The difference was in the way we responded to the inevitable cooling-off that accompanied our mid-career period, especially after our children were born. I put my head down and worked, taking on committees, evaluations, grant proposals. When my sabbatical came, I chose conferences and workshops carefully, attending only the most prestigious, eliminating anything that might be construed as fun. Incredibly, I believed that this dutiful plodding was one of my strengths, for which I would someday be rewarded. Charlie had no such delusions, and maybe that was the reason why, even before she got her diagnosis, she seemed to fall into a kind of despair.
8.
I went out to L.A. just after Jack was born, to see my parents and to speak at a particle phenomenology conference at Caltech. The conference wasn’t strictly necessary, but I wanted to prove to myself that things wouldn’t be so different, now that I had a baby. I discovered quickly, though, that a simple cross-country trip with a three-month-old required an enormous amount of planning. I had decided to nurse exclusively, and had been stockpiling milk a few ounces at a time in plastic bags in my freezer. Only I couldn’t take any of it with me without risking losing it, either in security or because it might defrost. That meant that I had to get up several times the first night in L.A. while Jack was sleeping, in order to pump enough milk for a bottle to leave with my parents while I’d be at the conference.

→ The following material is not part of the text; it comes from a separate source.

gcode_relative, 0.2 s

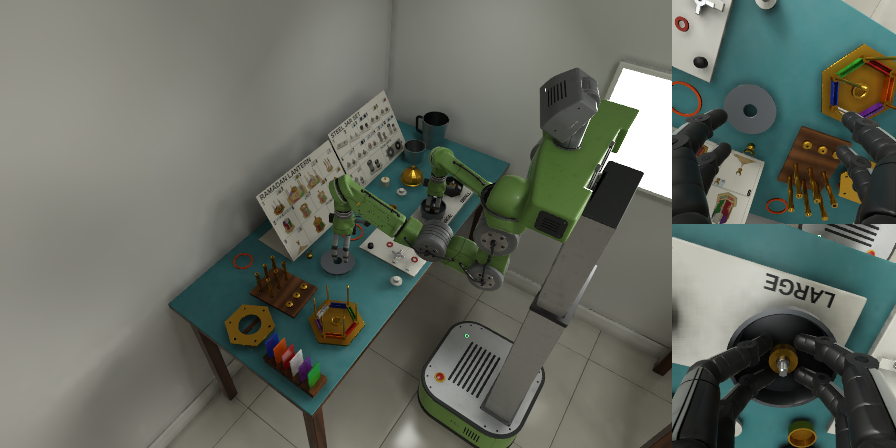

Why was I—a single mother with a demanding career—nursing to begin with? Why, for several months at least, did I prepare my own baby food, freezing it in BPA-free rubber trays? I’d read several studies that suggested the immunological benefits of breastfeeding were exaggerated, and the number of nights Jack and I order pizza now has certainly undone any of the good that organic strained sweet potato and amaranth cereal did in his babyhood. I would’ve denied it at the time—would have said something breezy about how nursing was just simpler than mixing bottles in the night—but the fact is that I like doing things the hard way. I’d turned down an epidural at the birth for the same reason: not because I thought the anesthesia would be any danger to Jack, but because I wanted to prove something to myself.
As the date of my trip to California approached, I resisted calling Charlie. The last time I’d heard from her at any length she had been struggling with childcare, and nothing more serious than arthritis; it seemed to me that she had less reason to be out of touch than I did, and that it was just a symptom of the haphazard way she did things. Once she had told me only the day before that she would be in New York for the weekend; could I come down from Boston? It was petty, but I resolved to do the same thing with her, and held out until two weeks before my visit, when my desire to see her took over and I emailed. This time she wrote back right away, with enthusiasm, saying that she couldn’t wait to see me; I should bring Jack and come anytime.